Data Copilot AI capabilities
Prophecy Data Copilot provides suggestions from an AI model as you develop your data Pipelines and Models. You can view and incorporate suggestions directly within the Prophecy visual editor and code editor. Data Copilot makes suggestions for your entire Pipeline, for a single Gem (transformation), and even for individual expressions within each Gem.
Supported AI capabilities by engine
Data Copilot supports the following capabilities for the Spark and SQL engines:
AI Capability | Spark | SQL |
---|---|---|
Start a new Pipeline (Spark) or Model (SQL) | ||
Modify an existing Pipeline (Spark) or Model (SQL) | ||
Suggest Gems | ||
Suggest Expressions | ||
Generate with AI, Scripts | ||
Generate with AI, Functions | ||
Map with AI | ||
Code with AI | ||
Fix with AI, Gems | ||
Fix with AI, Expressions | ||
Auto Documentation | ||
Data Tests and Quality Checks |
Text to Pipelines
Get started on a new Pipeline quickly by typing your prompt into the text box and Data Copilot will generate a new Pipeline or modify an existing one.
Start a new Pipeline
You can use Data Copilot to start a new Pipeline by typing a simple English text prompt.
The following example uses Data Copilot to help start a Pipeline:
- Type a prompt with English text, such as
Which customers shipped the largest orders this year?
- Data Copilot uses metadata from the accessible Datasets, Seeds, Pipelines, and Models, to create a Knowledge Graph.
- Data Copilot creates the Pipeline based on the text prompt, using the Knowledge Graph as the context. This Pipeline is accessible in both the visual editor and the code editor.

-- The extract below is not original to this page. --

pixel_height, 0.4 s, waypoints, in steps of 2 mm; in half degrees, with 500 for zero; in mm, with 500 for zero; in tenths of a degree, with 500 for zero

- If you'd like, review the suggested changes before you decide to keep or reject the suggested Pipeline. Then interactively execute it to see the results.

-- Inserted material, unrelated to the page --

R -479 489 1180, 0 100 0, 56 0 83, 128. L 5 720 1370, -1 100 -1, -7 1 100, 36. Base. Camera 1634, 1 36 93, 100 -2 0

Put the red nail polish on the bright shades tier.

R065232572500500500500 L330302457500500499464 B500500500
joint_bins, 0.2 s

- View Data Copilot's suggested changes in the visual editor.
Modify an existing Pipeline
You can also call Data Copilot to modify an existing Model. Type a new text prompt, and Data Copilot will suggest a new sequence of data transformations. You don't necessarily have to select where you want to make your modification for Data Copilot to make its suggestion.
Added/updated Gems are highlighted in yellow.
Next-transformation suggestions
Data Copilot can suggest the next transformation in a series or the next expression within a Gem.
Suggest Gems
Data Copilot can suggest the next transformation for Leaf Nodes in a graph.
See the following Join suggestion example:
- Select and drop a Dataset of interest on the canvas.
- Data Copilot suggests Datasets which are frequently used with the selected Dataset.
- Data Copilot then suggests a next transformation, in this case, a Join Gem.
Suggest Expressions
As we continue development within Gems, Data Copilot can suggest expressions within Gems.
Within our advanced Expression Builder you can:
- Type an English text prompt.
- Data Copilot generates a code expression for a particular column.
- Review the code expression, and if you'd like, try again with a different prompt.
- Run the Pipeline up to and including this Gem, and observe the resulting data sample.
Generate with AI
Data Copilot can generate script Gems, user-defined functions in Spark, or macro functions in SQL.
Map with AI
You don't have to worry about mapping the schema across your Model. Data Copilot will map the target schema with the existing Gems and Datasets.
Code with AI
In addition to the visual editor above, you'll also see code completion suggestions in the code editor.
Data Copilot helps you build your Model in the code interface by making predictions as you type your code. And when you go back to the visual interface, you'll see your code represented as a Model.
Fix with AI
If there are any errors in your Gems, perhaps introduced upstream without your knowledge, Data Copilot will automatically suggest one-click fixes.
The Fix with AI option appears on the diagnostic screen where you see the error messages or directly with the expression itself.
Auto Documentation
Understanding data assets is much easier with Data Copilot’s auto-documentation. Data Copilot delivers summary documentation suggestions for all Datasets, Pipelines, Models, and Orchestrations.
Explain Gems
Here Data Copilot provides a high-level summary of a Pipeline and more detailed description of each Gem.
Describe Datasets and Metadata
How did a Dataset change? Data Copilot recommends a description of the change for every edit you make. How was a column computed? Data Copilot suggests a plain English description that explains data sources and how every column is generated and what it represents.
This is a big time saver! You can edit the documentation suggestions and commit them to your repository.
Write Commit Messages and Release Notes
Data Copilot auto-documents anywhere you need it - from the granular data sources and columns to Gem labels, all the way to project descriptions. Copilot even helps you write commit messages and release notes.
Data Tests and Quality Checks
Unit tests and data quality checks are crucial for Pipeline and Job productionalization, yet many teams leave little time to develop these tests or worse, don’t build them at all. With Data Copilot, you’ll have one or more suggested unit tests that can be seamlessly integrated into your CICD process.
Data Copilot also suggests data quality checks based on the data profile and expectations.